Wie bei jedem ERP ist die Lizenz- oder Abogebühr nur ein Teil der Gesamtkosten (Total Cost of Ownership). Hinzu kommen Einführung und Beratung durch den Partner, Datenmigration und -bereinigung, Anpassungen und Add-ons, Schulung und Change Management, Integrationen zu Umsystemen sowie der laufende Betrieb (Wartung, Support, Infrastruktur). Der Anteil dieser Posten variiert stark mit der gewählten Linie, der Prozesskomplexität und der Zahl der Schnittstellen. Konkrete Beträge lassen sich seriös nur nach einer Anforderungsaufnahme und in einem Angebot des jeweiligen Partners ermitteln — pauschale Preisangaben wären an dieser Stelle unseriös und sind beim Anbieter beziehungsweise Partner zu erfragen.
Wichtiger als eine Zahl ist die Botschaft dahinter: Wer nur die Lizenz vergleicht, vergleicht das Falsche. Zwei Linien oder zwei Angebote mit ähnlichem Lizenzpreis können sich in den Gesamtkosten deutlich unterscheiden, wenn Einführungsaufwand, Add-ons und Betrieb auseinanderliegen. Eine belastbare Entscheidung braucht deshalb eine Betrachtung über mehrere Jahre und über alle Kostenblöcke hinweg, nicht nur den Blick auf die Software-Konditionen.
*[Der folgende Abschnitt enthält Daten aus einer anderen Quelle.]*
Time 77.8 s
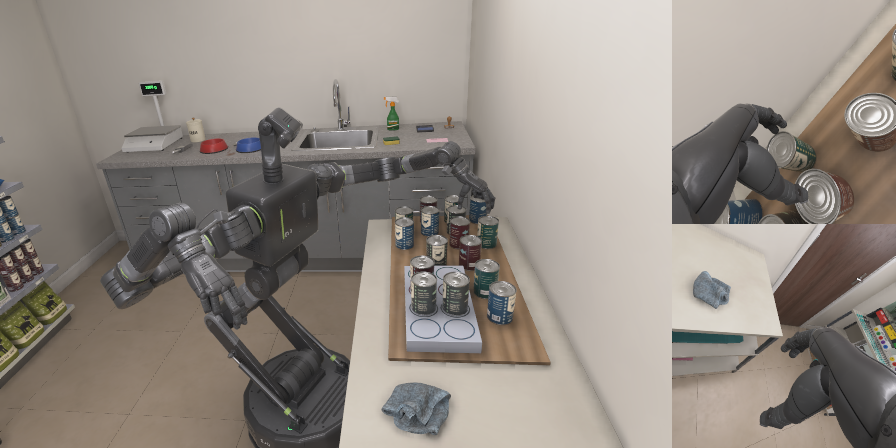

Ein ERP verarbeitet in aller Regel personenbezogene Daten — von Beschäftigten über Kunden bis zu Lieferanten. Damit gelten die Anforderungen der DSGVO. Zentrale Fragen sind: Wo werden die Daten gespeichert und verarbeitet (Serverstandort, EU-Bezug)? Wer hat unter welchen Bedingungen Zugriff? Wie sind Verschlüsselung, Protokollierung und Löschkonzepte geregelt? Bei Cloud- und gehosteten Modellen kommt die Frage der Auftragsverarbeitung und des jeweiligen Betriebsorts hinzu. Diese Punkte hängen stark vom gewählten Betriebsmodell und Partner ab und lassen sich nicht pauschal beantworten — sie gehören vor Vertragsabschluss konkret geprüft und vertraglich festgehalten.
Gerade der Serverstandort und die Frage, ob und wo Daten die EU verlassen, verdienen im deutschsprachigen Mittelstand besondere Aufmerksamkeit. On-Premise bedeutet nicht automatisch mehr Sicherheit, und Cloud bedeutet nicht automatisch weniger Souveränität — entscheidend sind die konkreten vertraglichen und technischen Rahmenbedingungen. Diese Punkte sollten mit den eigenen Datenschutz- und Compliance-Verantwortlichen und gegebenenfalls fachkundiger rechtlicher Beratung geklärt werden; dieser Beitrag ersetzt eine solche Beratung ausdrücklich nicht.